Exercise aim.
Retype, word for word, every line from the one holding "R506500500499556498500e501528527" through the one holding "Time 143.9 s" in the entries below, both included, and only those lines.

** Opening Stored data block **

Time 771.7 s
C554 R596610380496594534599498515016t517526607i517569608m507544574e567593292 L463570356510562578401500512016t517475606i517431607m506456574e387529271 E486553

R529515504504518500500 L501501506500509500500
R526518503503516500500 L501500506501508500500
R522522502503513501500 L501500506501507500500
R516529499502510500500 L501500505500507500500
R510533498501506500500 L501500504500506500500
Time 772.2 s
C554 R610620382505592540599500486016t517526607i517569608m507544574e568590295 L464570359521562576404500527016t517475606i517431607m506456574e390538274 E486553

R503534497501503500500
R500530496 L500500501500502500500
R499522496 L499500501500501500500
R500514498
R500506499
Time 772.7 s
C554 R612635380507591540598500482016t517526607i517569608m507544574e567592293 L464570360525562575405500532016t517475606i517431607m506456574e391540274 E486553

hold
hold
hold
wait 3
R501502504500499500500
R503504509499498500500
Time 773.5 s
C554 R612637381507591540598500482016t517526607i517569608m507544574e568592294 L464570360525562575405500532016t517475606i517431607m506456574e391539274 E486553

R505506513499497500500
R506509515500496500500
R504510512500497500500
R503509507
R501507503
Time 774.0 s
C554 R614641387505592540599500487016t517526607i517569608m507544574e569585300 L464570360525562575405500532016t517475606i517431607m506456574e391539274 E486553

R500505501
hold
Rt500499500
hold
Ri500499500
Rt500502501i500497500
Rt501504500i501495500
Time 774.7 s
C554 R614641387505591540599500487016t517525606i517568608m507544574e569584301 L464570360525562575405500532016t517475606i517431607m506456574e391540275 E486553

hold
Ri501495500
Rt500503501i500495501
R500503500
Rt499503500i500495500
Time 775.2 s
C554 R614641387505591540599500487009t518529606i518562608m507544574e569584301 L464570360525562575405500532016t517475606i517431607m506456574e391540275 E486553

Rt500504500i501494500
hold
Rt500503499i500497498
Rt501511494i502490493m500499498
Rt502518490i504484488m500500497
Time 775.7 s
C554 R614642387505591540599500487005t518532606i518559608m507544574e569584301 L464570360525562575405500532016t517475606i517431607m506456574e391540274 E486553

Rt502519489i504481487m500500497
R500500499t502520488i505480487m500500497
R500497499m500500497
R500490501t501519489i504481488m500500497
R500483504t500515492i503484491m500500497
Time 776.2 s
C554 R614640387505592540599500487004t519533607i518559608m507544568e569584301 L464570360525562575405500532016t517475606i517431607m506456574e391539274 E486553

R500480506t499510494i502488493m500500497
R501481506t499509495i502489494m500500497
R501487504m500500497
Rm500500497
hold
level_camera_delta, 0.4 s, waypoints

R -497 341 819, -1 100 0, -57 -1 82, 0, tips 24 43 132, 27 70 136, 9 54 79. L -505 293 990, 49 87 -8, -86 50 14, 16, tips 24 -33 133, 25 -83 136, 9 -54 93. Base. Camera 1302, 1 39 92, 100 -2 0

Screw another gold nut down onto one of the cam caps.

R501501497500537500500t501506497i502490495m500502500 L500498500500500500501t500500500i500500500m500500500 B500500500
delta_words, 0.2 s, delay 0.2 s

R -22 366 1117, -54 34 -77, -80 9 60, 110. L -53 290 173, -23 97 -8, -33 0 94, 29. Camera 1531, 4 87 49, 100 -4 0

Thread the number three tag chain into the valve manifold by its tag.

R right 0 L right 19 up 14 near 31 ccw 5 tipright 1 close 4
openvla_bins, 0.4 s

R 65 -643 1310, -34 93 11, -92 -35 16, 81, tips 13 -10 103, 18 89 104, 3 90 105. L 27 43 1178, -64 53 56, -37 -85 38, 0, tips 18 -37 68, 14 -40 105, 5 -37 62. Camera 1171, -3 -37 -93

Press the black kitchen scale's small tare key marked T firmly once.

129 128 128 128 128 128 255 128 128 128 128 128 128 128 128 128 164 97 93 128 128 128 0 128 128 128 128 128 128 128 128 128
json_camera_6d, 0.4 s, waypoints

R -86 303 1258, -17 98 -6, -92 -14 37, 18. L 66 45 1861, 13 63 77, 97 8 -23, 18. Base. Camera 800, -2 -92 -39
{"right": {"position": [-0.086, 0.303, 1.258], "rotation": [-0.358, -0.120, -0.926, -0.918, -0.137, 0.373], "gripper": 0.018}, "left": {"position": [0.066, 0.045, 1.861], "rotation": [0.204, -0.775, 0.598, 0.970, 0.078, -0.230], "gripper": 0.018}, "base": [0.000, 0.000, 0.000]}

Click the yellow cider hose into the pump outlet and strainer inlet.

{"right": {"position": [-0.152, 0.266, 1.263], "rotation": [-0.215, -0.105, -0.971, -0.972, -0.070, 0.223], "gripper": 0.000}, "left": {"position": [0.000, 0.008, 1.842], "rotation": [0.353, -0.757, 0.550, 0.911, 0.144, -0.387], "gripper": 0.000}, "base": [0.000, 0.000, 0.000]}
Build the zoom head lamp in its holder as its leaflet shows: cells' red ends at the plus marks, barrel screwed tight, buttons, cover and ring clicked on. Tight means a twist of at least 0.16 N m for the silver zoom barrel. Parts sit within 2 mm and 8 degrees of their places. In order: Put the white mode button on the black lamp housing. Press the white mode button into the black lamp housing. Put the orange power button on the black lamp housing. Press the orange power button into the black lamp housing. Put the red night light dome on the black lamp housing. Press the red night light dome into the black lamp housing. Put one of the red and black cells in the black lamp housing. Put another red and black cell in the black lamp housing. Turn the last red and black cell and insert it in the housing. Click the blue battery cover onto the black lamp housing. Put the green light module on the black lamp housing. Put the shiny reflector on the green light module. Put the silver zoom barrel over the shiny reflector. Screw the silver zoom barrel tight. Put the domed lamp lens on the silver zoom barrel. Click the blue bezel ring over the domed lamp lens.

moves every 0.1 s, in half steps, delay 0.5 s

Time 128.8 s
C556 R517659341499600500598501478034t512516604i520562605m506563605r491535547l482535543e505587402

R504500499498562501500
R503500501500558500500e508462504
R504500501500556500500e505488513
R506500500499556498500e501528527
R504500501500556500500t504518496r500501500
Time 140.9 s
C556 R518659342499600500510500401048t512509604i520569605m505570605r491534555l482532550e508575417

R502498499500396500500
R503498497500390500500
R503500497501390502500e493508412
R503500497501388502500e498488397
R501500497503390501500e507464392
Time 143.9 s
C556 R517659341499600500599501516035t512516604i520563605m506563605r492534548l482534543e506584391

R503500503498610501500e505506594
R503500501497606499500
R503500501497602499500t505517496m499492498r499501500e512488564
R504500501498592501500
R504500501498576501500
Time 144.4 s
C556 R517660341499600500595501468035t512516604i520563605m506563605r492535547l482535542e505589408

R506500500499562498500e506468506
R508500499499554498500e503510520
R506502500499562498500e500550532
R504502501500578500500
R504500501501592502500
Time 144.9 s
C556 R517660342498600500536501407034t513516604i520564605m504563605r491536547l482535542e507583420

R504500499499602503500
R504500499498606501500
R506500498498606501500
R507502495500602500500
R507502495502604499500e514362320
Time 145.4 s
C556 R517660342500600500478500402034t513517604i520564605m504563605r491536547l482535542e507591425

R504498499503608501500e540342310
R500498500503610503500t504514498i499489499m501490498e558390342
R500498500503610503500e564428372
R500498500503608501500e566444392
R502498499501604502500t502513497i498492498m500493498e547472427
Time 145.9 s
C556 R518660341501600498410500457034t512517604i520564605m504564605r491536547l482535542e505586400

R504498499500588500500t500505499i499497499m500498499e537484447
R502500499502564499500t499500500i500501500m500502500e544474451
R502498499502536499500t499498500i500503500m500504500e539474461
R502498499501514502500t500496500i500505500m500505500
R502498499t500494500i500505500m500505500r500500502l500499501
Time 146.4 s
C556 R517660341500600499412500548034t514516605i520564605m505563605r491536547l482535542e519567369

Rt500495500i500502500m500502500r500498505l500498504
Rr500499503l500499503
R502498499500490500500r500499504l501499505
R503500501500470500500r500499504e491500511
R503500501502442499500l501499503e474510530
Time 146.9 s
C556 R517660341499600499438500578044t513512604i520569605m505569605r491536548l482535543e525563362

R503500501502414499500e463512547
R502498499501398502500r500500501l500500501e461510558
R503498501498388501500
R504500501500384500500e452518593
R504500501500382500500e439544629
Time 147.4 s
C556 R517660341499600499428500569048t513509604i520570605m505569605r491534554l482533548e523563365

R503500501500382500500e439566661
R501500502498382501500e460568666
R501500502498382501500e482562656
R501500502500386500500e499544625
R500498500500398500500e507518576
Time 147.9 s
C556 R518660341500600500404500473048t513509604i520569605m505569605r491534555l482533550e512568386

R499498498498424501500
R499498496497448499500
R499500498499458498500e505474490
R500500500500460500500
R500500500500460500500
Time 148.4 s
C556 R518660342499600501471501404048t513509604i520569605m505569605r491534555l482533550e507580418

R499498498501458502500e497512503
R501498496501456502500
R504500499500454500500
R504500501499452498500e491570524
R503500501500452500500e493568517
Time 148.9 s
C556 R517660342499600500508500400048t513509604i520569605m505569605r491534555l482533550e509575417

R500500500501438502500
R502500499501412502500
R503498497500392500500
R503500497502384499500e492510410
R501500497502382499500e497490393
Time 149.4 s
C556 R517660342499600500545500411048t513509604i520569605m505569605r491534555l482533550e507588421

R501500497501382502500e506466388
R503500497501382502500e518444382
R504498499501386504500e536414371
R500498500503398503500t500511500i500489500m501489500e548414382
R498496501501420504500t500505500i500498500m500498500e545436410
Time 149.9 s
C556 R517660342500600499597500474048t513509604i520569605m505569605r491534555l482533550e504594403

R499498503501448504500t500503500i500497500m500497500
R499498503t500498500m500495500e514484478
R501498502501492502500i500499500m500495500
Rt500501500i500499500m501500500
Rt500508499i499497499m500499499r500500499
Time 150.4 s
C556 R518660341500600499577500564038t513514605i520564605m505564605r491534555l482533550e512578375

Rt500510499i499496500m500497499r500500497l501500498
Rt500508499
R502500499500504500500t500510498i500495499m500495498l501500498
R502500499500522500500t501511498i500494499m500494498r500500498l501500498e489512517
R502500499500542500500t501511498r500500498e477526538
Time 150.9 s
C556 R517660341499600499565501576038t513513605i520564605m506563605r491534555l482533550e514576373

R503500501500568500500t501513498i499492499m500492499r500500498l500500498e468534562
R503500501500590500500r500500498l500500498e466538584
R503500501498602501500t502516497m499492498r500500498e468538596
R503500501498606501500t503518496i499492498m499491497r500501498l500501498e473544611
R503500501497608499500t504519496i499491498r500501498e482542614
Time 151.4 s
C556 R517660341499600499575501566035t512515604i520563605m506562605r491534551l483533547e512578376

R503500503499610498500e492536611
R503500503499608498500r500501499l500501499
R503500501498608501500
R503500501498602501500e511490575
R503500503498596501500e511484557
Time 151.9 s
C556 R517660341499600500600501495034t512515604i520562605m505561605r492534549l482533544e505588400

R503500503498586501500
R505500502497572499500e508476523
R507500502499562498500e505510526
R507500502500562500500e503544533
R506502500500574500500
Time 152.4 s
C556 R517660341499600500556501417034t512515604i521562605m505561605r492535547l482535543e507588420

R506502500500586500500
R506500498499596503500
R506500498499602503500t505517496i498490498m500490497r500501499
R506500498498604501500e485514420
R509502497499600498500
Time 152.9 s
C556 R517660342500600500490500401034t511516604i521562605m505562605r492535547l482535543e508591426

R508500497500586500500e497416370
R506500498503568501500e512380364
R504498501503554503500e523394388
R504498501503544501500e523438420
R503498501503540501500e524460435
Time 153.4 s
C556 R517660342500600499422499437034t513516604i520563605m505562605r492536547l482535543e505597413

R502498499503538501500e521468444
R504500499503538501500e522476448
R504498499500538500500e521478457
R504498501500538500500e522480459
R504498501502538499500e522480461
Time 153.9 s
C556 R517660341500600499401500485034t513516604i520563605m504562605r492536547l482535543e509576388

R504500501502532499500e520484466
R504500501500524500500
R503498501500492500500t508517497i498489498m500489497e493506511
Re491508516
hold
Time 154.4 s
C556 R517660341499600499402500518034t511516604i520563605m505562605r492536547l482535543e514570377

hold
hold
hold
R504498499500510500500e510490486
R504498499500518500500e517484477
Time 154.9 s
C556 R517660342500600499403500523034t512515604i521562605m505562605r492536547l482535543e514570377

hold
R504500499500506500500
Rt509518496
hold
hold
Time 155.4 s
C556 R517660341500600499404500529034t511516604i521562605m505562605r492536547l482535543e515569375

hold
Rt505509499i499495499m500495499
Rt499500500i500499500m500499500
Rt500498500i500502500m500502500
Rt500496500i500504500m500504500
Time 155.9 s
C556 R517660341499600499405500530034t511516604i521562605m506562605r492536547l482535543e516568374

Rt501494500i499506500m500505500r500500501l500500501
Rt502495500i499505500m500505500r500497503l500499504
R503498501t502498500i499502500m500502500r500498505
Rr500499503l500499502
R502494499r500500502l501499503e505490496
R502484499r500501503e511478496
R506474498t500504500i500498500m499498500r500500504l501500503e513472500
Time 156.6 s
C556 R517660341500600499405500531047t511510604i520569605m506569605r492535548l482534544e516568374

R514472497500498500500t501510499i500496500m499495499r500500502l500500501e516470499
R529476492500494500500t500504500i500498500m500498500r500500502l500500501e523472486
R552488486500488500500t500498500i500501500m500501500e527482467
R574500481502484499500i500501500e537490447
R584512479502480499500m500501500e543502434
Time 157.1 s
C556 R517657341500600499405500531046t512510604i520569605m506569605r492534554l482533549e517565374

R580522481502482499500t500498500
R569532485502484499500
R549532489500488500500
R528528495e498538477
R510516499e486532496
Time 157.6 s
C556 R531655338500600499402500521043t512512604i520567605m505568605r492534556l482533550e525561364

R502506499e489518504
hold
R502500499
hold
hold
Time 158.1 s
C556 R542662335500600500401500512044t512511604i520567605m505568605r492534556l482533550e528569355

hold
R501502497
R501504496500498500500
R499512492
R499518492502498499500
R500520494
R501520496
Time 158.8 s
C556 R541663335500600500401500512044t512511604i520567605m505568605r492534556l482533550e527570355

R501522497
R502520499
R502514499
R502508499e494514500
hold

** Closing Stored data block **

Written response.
R506500500499556498500e501528527
R504500501500556500500t504518496r500501500
Time 140.9 s
C556 R518659342499600500510500401048t512509604i520569605m505570605r491534555l482532550e508575417

R502498499500396500500
R503498497500390500500
R503500497501390502500e493508412
R503500497501388502500e498488397
R501500497503390501500e507464392
Time 143.9 s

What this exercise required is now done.